Think how could you do your game playable without all this, and make sure the emergency exit is actually easy to follow.

Then if you find out you are running out of time you can go for one of those exits. Remember, it is much better to present a short complete game, than a super cool idea that you didn't finish.

Organization
Well I have not that much to say about this (we were only two in the team :)) however in the previous Jam we were 3 in the team, and I can tell that 3 laptops running Unity were not as useful as two laptops well used in the GGJ. Since only one had Unity installed we made all the Unity stuff in one of them, the other was used for graphics, music, sound, investigate, get resources.

Maybe this piece of advice is obvious in an heterogeneous team, but if you are a bunch of programmers, don't mess with GitHub for a 2 days project, use your resources to get all the other stuff done and ready to be plugged into your game once the main gameplay is done, e.g. the title/credits/gameover screens, the music, the sounds, and so on.

The basic stuff
I think this one is the one which I noticed lacking more in the projects I saw in the jam.
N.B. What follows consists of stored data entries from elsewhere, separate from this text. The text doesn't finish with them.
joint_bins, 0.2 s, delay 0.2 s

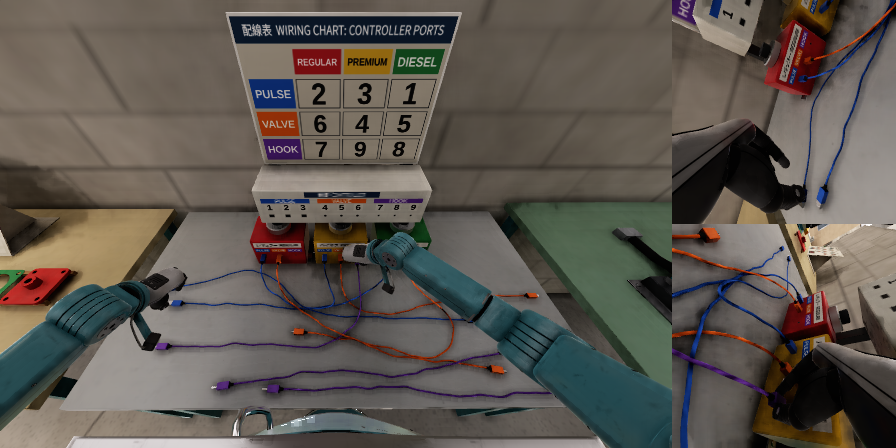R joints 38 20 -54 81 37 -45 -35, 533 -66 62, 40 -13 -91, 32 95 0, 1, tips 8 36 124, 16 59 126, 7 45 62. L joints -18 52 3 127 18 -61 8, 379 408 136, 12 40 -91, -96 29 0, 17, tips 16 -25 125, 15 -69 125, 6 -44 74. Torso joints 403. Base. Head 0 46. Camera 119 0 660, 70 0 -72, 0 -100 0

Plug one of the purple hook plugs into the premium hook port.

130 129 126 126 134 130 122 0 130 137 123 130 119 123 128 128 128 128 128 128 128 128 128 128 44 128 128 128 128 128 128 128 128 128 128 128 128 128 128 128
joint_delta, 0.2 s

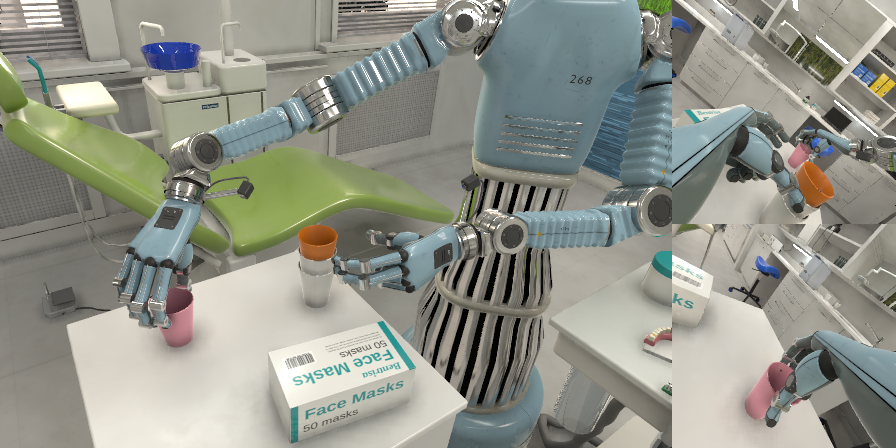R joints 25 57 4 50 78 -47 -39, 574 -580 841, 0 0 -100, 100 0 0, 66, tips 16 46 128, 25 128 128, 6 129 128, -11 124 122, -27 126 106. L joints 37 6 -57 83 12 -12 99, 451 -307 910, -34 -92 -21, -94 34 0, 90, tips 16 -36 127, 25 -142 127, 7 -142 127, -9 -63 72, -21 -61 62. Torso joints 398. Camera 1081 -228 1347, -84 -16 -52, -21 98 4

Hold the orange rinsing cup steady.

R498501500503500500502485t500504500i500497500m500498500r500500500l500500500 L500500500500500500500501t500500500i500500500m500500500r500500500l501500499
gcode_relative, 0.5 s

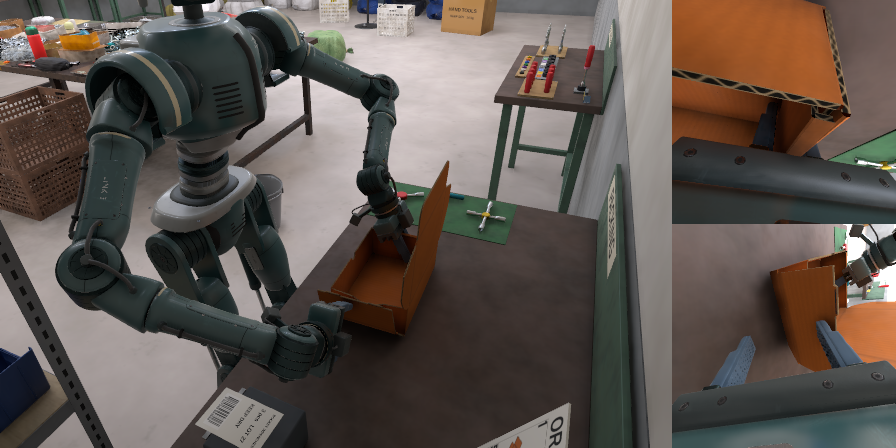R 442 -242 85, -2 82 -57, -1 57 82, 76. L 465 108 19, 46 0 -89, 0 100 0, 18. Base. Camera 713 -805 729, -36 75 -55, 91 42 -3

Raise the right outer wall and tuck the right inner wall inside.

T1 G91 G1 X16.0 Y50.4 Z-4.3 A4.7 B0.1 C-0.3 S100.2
  1. Screen flow. A very simple step which makes a huge difference in how a game "feels" is whether it has a complete screen flow, i.e.:
    • Title screen - give a good first impression
    • <Optional> Story - explain what is the player trying to do, is the player trying to find anything? kill anything? survive? make the player's mission important. If you don't put this screen at least explain the purpose of the game in the gameplay.
    • The game - well this one almost nobody forgets about it, those who don't have this are the ones which go and explain that they didn't make it on time.
    • <Optional> Game over - show a quick screen when the user dies (not just reboot at the start of the level). It makes the game to feel more complete and you can use it to reinforce the theme of your game, or even make the player laugh and give another try.
    • The win - reward your players with a good ending, is the less you can do to thank them for playing your game.
    • <Optional> Credits - recognize all those who helped to have the game done.
  2. Music & sounds - music and sound makes your game to feel complete, they are not just additional stuff, music helps to give a feeling to the players, and sound give them feedback about the game itself, "was that something good or bad?", "was it an interacting object?", "did I click that button?"...
  3. The GAME. Why your game is a game? can I win? can I loose? is it difficult enough to be fun? is it easy enough to be played? does the player have a purpose? is it fun? Of course that some types of games don't really need all this, but most of them do.
  4. The theme. How is your game related to the jam's theme? The theme is a tool to push you in new ways of thinking, I mean, if the theme is pushing you to make a bad game obviously you need to keep thinking and bounce ideas with other people. The theme could push you to learn new stuff, if you only know to do Mario-style platformers, then doing something similar is fine but the theme could help you to explore from other perspective, instead of just make another Mario.
Luck
Certainly you might need a bit of luck, for example the day that the GGJ began my computer's hard disk crashed, it got damaged so I couldn't bring my computer with Unity to the jam. That seemingly not really nice coincidence forced us to do what I explained in the point above about organization.

Will you find good a team? will you find those free resources you need? will your brain want to work and give you a marvelous idea? will your computer explode?
My advice: a positive attitude to whatever happen in there will make the difference between a really awesome weekend and two days of frustration :).


Hope this help you for your next jam!